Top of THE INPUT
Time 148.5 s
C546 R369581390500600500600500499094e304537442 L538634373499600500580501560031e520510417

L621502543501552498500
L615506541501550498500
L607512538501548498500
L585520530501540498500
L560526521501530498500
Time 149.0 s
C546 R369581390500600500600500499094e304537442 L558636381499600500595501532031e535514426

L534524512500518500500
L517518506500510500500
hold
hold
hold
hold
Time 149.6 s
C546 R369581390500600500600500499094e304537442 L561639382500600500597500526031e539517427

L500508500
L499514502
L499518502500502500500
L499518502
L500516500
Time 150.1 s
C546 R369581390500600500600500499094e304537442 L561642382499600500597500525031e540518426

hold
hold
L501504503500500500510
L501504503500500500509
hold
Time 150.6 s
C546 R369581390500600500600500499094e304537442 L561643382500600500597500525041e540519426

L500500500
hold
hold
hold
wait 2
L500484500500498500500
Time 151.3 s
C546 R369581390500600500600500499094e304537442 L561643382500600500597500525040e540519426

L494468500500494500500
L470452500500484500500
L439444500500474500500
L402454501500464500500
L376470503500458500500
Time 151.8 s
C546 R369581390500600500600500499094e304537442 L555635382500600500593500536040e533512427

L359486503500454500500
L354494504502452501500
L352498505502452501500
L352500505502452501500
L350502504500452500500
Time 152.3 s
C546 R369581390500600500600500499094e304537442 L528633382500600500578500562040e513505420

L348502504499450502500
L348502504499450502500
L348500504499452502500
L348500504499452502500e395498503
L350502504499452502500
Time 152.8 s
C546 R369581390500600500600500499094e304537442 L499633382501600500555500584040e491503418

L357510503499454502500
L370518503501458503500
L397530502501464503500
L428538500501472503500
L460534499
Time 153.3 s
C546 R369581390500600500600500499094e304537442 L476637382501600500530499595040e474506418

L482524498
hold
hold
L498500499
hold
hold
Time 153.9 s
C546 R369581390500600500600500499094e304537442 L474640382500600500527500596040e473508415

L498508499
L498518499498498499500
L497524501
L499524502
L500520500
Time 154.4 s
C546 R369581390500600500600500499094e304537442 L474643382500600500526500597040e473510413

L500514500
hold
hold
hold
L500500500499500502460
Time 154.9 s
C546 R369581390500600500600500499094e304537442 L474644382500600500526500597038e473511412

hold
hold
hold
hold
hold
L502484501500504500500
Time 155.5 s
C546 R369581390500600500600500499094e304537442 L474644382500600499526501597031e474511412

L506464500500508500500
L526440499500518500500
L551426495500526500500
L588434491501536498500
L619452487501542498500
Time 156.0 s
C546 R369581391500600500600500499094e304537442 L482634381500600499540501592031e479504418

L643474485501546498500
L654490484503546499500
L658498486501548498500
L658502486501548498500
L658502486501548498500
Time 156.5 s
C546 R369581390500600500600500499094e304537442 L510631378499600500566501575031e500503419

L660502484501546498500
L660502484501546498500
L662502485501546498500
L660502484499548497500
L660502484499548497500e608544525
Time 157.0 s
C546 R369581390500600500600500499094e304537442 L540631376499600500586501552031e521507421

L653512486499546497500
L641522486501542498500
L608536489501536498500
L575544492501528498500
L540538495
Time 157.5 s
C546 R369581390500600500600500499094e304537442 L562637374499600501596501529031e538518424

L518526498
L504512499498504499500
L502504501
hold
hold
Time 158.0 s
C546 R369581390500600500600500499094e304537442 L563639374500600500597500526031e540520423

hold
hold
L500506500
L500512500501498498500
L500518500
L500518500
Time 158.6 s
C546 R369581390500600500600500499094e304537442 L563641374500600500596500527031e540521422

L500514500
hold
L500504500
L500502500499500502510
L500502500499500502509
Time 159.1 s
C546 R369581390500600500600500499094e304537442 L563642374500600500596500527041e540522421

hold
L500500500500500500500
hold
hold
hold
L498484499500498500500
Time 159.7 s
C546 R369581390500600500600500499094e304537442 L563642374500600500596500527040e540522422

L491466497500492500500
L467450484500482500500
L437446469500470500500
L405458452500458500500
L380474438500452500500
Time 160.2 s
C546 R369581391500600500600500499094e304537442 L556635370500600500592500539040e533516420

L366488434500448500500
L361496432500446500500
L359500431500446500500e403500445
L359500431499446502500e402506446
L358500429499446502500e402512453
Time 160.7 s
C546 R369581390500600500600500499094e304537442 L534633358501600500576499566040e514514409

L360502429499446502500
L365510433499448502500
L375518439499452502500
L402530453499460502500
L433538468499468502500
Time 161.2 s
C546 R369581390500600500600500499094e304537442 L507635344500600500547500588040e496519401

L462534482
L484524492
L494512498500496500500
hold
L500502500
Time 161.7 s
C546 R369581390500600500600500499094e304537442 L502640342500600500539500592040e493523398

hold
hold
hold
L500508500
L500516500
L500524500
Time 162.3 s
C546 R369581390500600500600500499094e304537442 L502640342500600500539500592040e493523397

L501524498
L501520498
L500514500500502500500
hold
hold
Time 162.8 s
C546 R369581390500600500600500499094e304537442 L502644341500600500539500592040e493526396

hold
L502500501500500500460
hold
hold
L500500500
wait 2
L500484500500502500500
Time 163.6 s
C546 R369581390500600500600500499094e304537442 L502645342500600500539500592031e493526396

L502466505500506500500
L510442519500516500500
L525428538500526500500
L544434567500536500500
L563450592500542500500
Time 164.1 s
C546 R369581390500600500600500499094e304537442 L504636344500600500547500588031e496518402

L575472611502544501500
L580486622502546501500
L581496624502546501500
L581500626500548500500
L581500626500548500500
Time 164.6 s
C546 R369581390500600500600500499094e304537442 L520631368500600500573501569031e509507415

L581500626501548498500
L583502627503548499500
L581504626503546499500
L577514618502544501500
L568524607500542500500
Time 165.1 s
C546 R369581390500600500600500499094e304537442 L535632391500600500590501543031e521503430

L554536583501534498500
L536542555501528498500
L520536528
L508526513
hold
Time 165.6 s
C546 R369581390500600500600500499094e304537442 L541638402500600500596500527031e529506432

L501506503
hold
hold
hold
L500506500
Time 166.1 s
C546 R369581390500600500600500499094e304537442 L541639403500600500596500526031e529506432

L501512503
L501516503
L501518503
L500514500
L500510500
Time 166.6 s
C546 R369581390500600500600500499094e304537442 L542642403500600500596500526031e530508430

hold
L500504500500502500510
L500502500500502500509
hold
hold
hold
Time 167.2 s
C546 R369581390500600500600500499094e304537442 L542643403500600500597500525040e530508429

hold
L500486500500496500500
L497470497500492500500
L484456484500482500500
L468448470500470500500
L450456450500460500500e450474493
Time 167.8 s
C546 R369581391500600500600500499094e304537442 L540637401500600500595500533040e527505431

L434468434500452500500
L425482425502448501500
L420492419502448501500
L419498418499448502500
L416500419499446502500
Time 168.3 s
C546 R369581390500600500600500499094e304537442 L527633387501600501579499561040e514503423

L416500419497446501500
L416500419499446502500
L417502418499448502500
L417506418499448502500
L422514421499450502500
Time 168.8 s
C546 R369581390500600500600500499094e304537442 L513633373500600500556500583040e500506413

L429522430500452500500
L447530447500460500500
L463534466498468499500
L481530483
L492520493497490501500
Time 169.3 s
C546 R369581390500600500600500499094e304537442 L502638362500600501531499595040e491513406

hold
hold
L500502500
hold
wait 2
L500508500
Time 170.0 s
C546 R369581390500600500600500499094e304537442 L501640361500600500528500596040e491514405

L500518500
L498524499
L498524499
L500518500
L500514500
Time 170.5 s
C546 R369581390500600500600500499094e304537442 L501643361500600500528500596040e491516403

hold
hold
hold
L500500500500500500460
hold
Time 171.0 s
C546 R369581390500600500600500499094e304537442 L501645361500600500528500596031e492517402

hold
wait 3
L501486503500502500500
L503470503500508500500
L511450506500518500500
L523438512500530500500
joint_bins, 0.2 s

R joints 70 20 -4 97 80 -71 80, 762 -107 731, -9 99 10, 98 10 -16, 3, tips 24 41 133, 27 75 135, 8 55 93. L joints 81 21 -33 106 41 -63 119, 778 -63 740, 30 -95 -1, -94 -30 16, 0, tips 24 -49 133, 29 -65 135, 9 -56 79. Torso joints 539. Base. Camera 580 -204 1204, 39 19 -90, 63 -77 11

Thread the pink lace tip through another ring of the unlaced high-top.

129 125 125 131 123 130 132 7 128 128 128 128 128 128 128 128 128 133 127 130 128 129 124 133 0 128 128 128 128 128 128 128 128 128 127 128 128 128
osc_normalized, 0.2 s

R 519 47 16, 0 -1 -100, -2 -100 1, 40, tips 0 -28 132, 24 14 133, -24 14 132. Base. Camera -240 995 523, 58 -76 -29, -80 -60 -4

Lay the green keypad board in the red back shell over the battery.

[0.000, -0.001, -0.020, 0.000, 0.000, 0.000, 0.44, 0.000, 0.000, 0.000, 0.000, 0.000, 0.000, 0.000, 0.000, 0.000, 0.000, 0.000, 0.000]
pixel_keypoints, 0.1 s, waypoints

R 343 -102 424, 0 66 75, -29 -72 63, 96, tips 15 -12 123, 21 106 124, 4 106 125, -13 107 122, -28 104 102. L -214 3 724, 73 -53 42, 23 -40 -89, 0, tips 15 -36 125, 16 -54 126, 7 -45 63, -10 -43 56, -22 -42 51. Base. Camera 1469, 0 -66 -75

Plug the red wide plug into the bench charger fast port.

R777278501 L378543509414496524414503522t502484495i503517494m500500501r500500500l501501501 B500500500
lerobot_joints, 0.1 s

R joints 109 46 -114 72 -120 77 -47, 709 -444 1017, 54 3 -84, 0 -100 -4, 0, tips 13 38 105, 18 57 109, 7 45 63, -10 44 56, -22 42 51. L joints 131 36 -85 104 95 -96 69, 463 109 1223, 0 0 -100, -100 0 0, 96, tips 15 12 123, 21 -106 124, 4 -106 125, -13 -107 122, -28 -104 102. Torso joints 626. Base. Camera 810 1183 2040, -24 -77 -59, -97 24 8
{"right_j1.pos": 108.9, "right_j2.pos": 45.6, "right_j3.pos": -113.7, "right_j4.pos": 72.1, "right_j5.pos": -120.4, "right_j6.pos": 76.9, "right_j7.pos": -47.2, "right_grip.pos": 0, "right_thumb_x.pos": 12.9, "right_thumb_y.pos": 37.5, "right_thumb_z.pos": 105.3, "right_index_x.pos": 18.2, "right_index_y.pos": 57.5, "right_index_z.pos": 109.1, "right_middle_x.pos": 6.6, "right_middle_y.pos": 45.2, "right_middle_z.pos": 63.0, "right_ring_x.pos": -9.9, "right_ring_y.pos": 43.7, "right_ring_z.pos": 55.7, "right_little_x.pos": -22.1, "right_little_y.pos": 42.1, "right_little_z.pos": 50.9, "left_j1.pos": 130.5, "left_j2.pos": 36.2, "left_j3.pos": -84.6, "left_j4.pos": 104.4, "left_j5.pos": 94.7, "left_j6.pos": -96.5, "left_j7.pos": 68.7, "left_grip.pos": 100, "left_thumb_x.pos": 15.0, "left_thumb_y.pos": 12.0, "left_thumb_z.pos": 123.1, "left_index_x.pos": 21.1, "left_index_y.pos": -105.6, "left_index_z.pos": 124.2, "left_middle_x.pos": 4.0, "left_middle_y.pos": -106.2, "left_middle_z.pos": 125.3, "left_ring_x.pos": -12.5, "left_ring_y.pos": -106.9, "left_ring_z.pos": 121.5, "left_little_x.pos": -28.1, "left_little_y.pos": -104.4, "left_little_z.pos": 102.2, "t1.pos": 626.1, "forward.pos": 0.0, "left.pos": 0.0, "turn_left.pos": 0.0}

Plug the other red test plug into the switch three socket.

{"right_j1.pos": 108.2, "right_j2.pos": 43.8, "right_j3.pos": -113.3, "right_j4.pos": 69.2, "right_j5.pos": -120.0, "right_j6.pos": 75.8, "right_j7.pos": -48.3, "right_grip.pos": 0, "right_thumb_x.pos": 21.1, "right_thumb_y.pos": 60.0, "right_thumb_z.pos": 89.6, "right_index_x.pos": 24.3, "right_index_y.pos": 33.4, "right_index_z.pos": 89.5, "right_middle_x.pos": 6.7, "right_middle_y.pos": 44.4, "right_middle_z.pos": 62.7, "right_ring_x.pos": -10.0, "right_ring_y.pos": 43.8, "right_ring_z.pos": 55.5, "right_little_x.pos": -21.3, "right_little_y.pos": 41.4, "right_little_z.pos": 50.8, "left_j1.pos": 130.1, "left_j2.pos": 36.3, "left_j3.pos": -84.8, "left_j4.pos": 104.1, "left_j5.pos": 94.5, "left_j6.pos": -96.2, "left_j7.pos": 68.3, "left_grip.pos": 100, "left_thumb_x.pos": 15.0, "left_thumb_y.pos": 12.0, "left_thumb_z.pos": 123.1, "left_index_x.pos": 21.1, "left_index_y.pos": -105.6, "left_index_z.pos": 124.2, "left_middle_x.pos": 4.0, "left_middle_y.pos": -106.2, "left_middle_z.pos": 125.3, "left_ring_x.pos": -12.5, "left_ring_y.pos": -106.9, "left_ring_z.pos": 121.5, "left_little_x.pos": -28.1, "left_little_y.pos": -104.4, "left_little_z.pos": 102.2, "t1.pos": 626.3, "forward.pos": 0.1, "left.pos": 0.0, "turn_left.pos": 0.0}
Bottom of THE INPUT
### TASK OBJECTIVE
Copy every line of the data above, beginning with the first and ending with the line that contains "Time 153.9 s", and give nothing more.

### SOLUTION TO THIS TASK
Time 148.5 s
C546 R369581390500600500600500499094e304537442 L538634373499600500580501560031e520510417

L621502543501552498500
L615506541501550498500
L607512538501548498500
L585520530501540498500
L560526521501530498500
Time 149.0 s
C546 R369581390500600500600500499094e304537442 L558636381499600500595501532031e535514426

L534524512500518500500
L517518506500510500500
hold
hold
hold
hold
Time 149.6 s
C546 R369581390500600500600500499094e304537442 L561639382500600500597500526031e539517427

L500508500
L499514502
L499518502500502500500
L499518502
L500516500
Time 150.1 s
C546 R369581390500600500600500499094e304537442 L561642382499600500597500525031e540518426

hold
hold
L501504503500500500510
L501504503500500500509
hold
Time 150.6 s
C546 R369581390500600500600500499094e304537442 L561643382500600500597500525041e540519426

L500500500
hold
hold
hold
wait 2
L500484500500498500500
Time 151.3 s
C546 R369581390500600500600500499094e304537442 L561643382500600500597500525040e540519426

L494468500500494500500
L470452500500484500500
L439444500500474500500
L402454501500464500500
L376470503500458500500
Time 151.8 s
C546 R369581390500600500600500499094e304537442 L555635382500600500593500536040e533512427

L359486503500454500500
L354494504502452501500
L352498505502452501500
L352500505502452501500
L350502504500452500500
Time 152.3 s
C546 R369581390500600500600500499094e304537442 L528633382500600500578500562040e513505420

L348502504499450502500
L348502504499450502500
L348500504499452502500
L348500504499452502500e395498503
L350502504499452502500
Time 152.8 s
C546 R369581390500600500600500499094e304537442 L499633382501600500555500584040e491503418

L357510503499454502500
L370518503501458503500
L397530502501464503500
L428538500501472503500
L460534499
Time 153.3 s
C546 R369581390500600500600500499094e304537442 L476637382501600500530499595040e474506418

L482524498
hold
hold
L498500499
hold
hold
Time 153.9 s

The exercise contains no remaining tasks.